A great paper [ Cell vol. 180 pp. 633 – 644 ’20 ] shows how different the tau protofilament from one disease (corticobasal degeneration) is from another (Alzheimer’s disease).  Figure three shows the side chain as it meanders around forming one ‘dish’ in the model above.  The meander is quite different in corticobasal degeneration (CBD) and Alzheimers.

It’s all the stuff tacked on.

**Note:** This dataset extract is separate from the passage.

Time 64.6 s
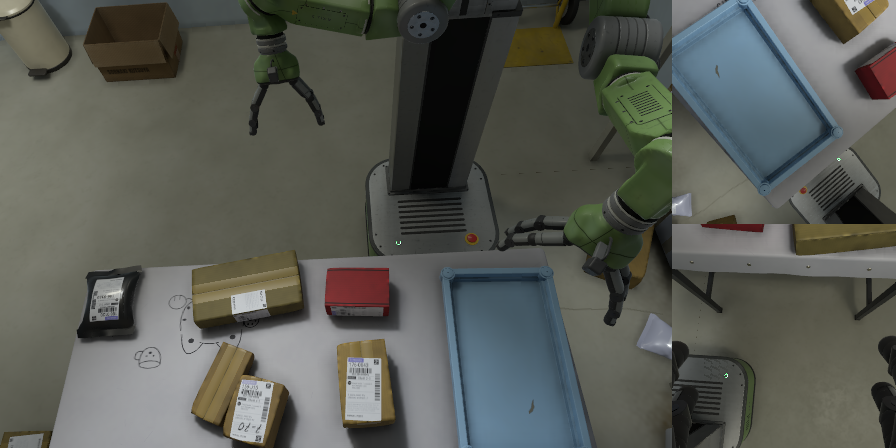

Tau is modified on its lysines (some 15% of all amino acids in the beta sheet forming part) by ubiquitination, acetylation and trimethylation, and by phosphorylation on serine.

Figure 3 is worth more of a look because it shows how different the post-translational modifications are of the same amino acid stretch of the tau protein in the Alzheimer’s and CBD.  Why has this not been seen before — because the amyloid was treated with pronase and other enzymes to get better pictures on cryoEM.  Isn’t that amazing.  Someone is probably looking to see if this explains prion strains.

The question arises — is the chain structure in space different because of the modifications, or are the modifications there because the chain structure in space is different.  This could go either way we have 500+ enzymes (protein kinases) putting phosphate on serine and/or threonine, each looking at a particular protein conformation around the two so they don’t phosphorylate everything — ditto for the enzymes that put ubiquitin on proteins.

Fascinating times.  Imagine something as simple as pronase hiding all this beautiful structure.